Питание в те годы в деревнях – только кипяток и хлеб, даже картофель мало у кого имелся (если только сумели припрятать). Все излишки (а что это, чего и сколько – решала свора комбедовцев) выметали подчистую. Если кто утаил-таки чуток, а потом это вскрылось (сосед донес, потому как те дети похвастались его детям, что на праздник им мать дала «неучтенку»), – на тебе: либо полная конфискация всех найденных в доме продуктов, либо еще и арест за саботаж.

И весь этот непрекращающийся грабеж происходил на фоне полного морального разложения населения: соседи завидуют и доносят; стали воровать друг у друга; попов, которым можно было раньше поплакаться о своих бедах, посадили (почитай, всех как контру); из монастырей вынесли святые мощи, а сами монастыри либо опечатали, либо переоборудовали под казармы для красноармейцев, либо же вообще отдали под хозяйство бедняцким коммунам.

Немало придумала власть для крестьян и бесплатных повинностей, таких как организовать у себя постой для солдат или уполномоченных из города, поработать возчиком на своей лошади и телеге (санях), выехать на строительство дорог и мостов, подежурить в караулах (разных назначений, даже, например, при отлове дезертиров с фронта), заготовить общественные дрова для правления, школы, больнички… Чем не возврат в крепостное право? Причем речь не о двустороннем договоре с крестьянскими общинами, а только «давай, давай!».

Некоторым «счастливчикам» могли поручить охоту на волков или бродячих собак, которые нередко по зиме травили крестьянский скот. Был случай, когда в одну деревню пришла разнарядка «свезти 50 пудов сена в городскую тюрьму».

В 1921 году городских мещан власти начали также в принудительном порядке поголовно привлекать к общественно полезному физическому труду (например, погрузке угля на станции или на пароходах). Без этого тем нельзя было больше рассчитывать на получение продуктовых карточек. В ответ на данную новость крестьяне только позлорадствовали: а то, мол, даром те городские пайки свои получали…

Наверное, если в те годы математики решили бы оценить связь между степенью ухудшения жизни народных масс и ростом в людях худших человеческих качеств типа подлости и злобной жестокости, то корреляция легко бы была найдена, причем с высокой степенью сходимости регрессии.

33Коля первым из семейства Ропаковых получит высшее образование, выучится на инженера, в 30-х годах станет начальником смены Черноречинского химического комбината в городе Дзержинске.
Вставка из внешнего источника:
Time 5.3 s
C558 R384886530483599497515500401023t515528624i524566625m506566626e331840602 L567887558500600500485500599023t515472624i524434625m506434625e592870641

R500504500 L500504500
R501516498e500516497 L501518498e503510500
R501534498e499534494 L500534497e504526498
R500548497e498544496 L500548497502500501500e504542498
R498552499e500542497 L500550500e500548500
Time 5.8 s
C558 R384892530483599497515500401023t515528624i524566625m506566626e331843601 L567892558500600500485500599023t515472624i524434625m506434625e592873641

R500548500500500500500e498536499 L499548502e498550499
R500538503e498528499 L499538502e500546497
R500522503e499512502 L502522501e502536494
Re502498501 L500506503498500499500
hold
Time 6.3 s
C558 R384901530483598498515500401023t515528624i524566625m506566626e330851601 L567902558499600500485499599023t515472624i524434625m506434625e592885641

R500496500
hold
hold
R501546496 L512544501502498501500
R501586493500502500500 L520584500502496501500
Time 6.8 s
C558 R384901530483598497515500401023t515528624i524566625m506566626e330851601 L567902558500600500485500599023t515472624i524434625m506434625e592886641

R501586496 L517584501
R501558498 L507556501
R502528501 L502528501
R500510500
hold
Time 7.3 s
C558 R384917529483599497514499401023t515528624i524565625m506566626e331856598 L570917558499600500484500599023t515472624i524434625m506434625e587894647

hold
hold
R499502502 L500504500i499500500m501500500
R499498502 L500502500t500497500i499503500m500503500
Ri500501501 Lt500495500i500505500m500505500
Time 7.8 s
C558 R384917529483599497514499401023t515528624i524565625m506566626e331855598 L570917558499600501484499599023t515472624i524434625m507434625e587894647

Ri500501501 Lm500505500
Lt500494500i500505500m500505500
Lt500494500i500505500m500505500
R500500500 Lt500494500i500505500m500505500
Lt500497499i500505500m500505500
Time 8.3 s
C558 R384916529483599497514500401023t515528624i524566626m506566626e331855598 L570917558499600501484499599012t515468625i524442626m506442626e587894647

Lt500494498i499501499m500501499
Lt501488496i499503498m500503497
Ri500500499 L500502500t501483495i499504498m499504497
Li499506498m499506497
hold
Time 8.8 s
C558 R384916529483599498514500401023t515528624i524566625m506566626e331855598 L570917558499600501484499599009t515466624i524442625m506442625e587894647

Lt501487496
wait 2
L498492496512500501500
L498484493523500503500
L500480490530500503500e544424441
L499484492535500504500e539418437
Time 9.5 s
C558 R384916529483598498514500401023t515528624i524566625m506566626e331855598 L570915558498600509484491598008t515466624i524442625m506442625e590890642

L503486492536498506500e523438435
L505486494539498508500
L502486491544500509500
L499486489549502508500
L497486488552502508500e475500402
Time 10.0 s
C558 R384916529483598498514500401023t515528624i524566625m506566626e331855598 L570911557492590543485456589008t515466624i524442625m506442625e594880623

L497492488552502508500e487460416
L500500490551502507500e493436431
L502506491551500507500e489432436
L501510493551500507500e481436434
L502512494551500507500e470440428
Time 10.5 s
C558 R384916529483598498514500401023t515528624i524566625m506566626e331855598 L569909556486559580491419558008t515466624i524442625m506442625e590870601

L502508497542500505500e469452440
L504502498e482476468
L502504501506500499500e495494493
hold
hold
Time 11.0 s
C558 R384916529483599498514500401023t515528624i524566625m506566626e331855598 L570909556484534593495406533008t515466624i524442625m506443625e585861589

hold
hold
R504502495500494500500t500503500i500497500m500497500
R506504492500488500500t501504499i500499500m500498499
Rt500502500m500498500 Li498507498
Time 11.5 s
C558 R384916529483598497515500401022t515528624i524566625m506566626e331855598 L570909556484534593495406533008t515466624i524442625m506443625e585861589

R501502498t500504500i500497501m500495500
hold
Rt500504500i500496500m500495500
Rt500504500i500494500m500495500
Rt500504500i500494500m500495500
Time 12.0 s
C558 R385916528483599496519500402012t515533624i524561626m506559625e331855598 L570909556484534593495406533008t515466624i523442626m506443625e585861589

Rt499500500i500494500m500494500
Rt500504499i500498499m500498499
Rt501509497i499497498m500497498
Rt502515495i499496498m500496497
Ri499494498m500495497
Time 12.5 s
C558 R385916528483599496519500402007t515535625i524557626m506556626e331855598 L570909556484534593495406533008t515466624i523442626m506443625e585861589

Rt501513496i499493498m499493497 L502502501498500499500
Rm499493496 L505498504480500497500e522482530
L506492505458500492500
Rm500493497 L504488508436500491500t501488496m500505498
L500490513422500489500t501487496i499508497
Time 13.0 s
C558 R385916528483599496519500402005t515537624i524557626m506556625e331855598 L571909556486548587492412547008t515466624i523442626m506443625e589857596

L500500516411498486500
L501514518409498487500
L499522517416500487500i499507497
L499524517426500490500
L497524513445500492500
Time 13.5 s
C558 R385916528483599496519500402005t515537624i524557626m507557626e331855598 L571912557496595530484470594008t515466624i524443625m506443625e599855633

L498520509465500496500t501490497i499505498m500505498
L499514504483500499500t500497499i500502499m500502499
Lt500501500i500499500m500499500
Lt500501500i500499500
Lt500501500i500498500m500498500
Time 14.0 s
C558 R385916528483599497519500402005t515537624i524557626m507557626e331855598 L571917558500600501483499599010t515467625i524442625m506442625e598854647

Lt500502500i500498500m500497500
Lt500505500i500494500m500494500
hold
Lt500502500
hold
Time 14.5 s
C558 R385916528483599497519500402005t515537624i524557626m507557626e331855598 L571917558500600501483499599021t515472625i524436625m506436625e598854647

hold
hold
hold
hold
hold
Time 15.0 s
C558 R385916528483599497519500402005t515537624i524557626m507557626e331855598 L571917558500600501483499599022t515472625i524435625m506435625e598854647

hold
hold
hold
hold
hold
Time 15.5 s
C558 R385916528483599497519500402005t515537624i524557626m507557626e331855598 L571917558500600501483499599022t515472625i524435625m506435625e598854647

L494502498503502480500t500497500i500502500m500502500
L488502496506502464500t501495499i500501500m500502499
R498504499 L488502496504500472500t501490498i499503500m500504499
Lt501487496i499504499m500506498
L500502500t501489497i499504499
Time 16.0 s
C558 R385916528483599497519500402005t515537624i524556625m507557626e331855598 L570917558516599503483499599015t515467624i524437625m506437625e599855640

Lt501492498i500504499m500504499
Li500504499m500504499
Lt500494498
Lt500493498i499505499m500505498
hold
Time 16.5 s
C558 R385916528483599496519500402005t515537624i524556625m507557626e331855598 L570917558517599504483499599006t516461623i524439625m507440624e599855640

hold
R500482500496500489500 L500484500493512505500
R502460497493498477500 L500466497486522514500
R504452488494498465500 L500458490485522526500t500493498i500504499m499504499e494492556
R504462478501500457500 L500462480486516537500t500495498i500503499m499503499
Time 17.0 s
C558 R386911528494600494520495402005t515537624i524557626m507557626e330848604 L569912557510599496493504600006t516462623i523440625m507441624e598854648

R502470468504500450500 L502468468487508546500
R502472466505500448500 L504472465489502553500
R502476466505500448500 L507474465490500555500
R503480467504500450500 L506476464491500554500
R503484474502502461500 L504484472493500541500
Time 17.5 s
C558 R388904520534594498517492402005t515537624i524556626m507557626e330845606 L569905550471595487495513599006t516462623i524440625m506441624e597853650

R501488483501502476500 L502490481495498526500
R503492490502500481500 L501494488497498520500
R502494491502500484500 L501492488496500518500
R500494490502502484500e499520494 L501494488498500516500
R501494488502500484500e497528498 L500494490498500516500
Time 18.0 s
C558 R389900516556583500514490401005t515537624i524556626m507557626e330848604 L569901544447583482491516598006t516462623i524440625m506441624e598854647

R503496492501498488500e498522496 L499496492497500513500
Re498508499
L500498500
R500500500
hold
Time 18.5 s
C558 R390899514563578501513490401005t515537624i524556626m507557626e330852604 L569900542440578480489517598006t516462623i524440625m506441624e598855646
Однако, как многие в то время молодые руководители, он в 1936 году (в возрасте 24 лет), за «несвоевременное выполнение производственного плана» будет арестован и осужден по 58-й статье в качестве «врага народа». После начала войны специалисты военного профиля в СССР станут на вес золота и его амнистируют, чтобы снова поставить руководить производством азотной и серной кислоты – важнейших компонентов взрывчатых веществ. Другим направлением производства Черноречинского завода в те годы были боевые отравляющие вещества: фосген, дифосген, синильная кислота (к счастью, они не применялись на фронте, но были оружием сдерживания, заставлявшим фашистов не использовать свое химическое оружие против советских войск).